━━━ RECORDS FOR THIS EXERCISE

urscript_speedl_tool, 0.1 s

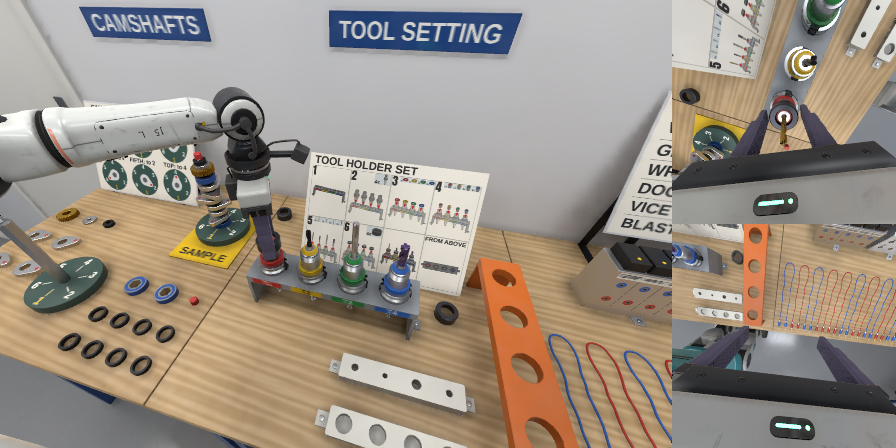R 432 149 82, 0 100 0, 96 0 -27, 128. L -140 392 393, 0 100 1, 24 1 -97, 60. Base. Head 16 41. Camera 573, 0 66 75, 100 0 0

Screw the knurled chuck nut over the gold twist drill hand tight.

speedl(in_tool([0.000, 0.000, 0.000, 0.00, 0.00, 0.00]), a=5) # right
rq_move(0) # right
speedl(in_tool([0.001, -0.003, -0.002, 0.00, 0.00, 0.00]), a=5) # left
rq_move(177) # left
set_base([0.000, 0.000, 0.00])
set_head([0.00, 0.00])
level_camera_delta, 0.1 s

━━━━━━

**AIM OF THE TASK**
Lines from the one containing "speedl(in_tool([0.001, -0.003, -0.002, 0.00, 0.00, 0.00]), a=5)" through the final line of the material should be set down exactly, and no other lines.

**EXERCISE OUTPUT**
speedl(in_tool([0.001, -0.003, -0.002, 0.00, 0.00, 0.00]), a=5) # left
rq_move(177) # left
set_base([0.000, 0.000, 0.00])
set_head([0.00, 0.00])
level_camera_delta, 0.1 s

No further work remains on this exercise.